Obviously, there are two sides to this story. The higher up you go the greater the temptation to use projects to combine and conquer, which risks the creation of a megaproject. The software engineering temptation is to just start, risking proliferation and duplication.

It’s possible to cater for both views by structuring the work better. The pitch would go something like this:

Foundation Project Pitch


If we make projects too small they’ll create duplicate work and we’ll have a comms nightmare. If we make them too big they’ll become confused and collapse under their own weight. Equally, we don’t want to have any project that thinks it’s building the future without any immediate well-understood requirements.

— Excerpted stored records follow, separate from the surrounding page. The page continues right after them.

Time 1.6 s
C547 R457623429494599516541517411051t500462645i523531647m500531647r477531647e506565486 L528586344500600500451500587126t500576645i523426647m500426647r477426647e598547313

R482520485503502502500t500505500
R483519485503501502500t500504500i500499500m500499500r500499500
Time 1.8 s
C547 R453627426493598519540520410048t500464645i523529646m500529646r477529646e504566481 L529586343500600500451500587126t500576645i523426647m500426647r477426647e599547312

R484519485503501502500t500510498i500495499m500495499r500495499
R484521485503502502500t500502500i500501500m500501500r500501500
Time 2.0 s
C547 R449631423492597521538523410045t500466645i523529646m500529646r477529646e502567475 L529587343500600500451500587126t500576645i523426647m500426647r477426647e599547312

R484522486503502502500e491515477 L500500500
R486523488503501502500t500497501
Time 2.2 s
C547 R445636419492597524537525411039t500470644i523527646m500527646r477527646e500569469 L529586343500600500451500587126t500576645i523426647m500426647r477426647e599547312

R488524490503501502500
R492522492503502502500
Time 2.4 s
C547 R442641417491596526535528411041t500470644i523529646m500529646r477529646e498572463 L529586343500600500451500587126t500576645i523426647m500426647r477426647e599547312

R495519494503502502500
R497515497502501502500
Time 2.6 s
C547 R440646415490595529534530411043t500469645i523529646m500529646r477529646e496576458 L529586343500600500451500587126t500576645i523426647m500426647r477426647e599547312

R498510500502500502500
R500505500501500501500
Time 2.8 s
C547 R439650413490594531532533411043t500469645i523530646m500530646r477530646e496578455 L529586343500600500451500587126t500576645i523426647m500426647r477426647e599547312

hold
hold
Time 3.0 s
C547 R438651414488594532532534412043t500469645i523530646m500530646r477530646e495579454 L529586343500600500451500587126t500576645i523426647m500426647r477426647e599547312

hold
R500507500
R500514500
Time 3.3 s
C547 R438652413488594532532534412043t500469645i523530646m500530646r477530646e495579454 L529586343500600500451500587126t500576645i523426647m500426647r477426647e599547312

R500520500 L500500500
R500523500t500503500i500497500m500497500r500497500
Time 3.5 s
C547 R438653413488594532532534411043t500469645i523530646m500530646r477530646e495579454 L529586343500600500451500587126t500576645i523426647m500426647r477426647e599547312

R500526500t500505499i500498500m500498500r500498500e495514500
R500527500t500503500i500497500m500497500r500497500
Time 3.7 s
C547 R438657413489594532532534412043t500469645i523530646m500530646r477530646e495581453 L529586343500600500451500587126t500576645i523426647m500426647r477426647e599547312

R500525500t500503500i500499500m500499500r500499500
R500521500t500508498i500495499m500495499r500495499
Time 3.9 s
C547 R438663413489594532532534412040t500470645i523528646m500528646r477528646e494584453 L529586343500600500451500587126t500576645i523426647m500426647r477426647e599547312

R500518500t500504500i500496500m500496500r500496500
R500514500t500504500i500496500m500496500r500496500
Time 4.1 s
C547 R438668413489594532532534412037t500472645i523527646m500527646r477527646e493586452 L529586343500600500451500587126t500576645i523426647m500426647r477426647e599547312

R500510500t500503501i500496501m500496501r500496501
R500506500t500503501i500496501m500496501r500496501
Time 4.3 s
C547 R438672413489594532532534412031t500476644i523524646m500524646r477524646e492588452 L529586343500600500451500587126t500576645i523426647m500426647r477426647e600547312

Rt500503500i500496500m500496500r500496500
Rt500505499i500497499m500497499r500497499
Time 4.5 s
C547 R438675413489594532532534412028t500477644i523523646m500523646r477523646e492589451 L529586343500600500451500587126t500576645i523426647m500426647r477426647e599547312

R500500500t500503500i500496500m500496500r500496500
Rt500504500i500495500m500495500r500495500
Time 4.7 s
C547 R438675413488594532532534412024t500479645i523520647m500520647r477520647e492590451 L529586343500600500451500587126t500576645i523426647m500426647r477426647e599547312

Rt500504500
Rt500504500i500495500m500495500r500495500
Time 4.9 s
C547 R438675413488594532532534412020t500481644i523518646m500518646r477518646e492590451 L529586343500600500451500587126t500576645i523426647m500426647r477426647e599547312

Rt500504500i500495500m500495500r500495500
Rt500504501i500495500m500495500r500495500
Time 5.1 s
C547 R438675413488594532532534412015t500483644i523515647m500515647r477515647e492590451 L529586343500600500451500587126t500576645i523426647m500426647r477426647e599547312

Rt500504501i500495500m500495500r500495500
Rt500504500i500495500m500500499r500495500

Foundational initiatives can run away with themselves and become Megaprojects or worse, Transformations, both of which can be a costly waste of time.

There’s a critical moment in large programmes when major changes to infrastructure, and supporting elements such as reference and operational data stores, reach the point of no return. Discovering only then that they will take years to complete, and cost a small fortune, is too late.

An iterative and agile delivery approach is the only way to prevent this.


  • Foundation Product Factory

    Assign a small cross-functional team to determine common needs that might be candidates for foundational work.

  • Mission

    Work together to draw up a hit list of prioritised foundational services. Select a small subset required by business projects over the next six months, and spawn a team to deliver them. Repeat for each iteration. Do not look further out than a year other than at a very high level.

  • Single Point of Contact

    Identify a single point of contact Product Manager for each foundation service. Leads from other projects feed in requirements through this person only.

  • Funding Model

    Foundation Product teams are initially given an opex budget for three months maximum. Or for one spike-style iteration if the goal is less clear. The budget is renewable only on results. The cost of foundation products utilised by other projects is capitalised.

  • Resource Efficiency

    Foundation Product teams scale up and down as needed, maximising resource efficiency. Drops are made into production driven by demand only. Nothing is released without a consumer. This gives a tactical path of least resistance to other projects, which also happens to be the strategically approved option.

  • Knowledge Circulation

    Foundation Product team members are swapped out and replaced regularly to circulate knowledge. This reduces feelings of envy for those not selected to be on the Foundation Product team and allows other team members to get experience working in a different environment.

  • Communication**

    The Foundation Product team runs their own knowledge management tooling, explaining progress and allowing for comments, suggestions, and requests from outside.

    The Enterprise Architecture team is responsible for guiding other projects towards deployed services, not designing the foundation product itself.


Hopefully, that sparks a few ideas. I’m not saying it’s possible to put all the answers into one short essay and of course, the devil is in the detail.

I’m saying the notion of a regularly reviewed, ostensibly perpetual, product factory that races ahead of tactical business projects, to provide them with short-cuts, is far more efficient than the alternative, which is chasing down every errant solution or risky manoeuvre and having to make a retrospective case for doing things properly.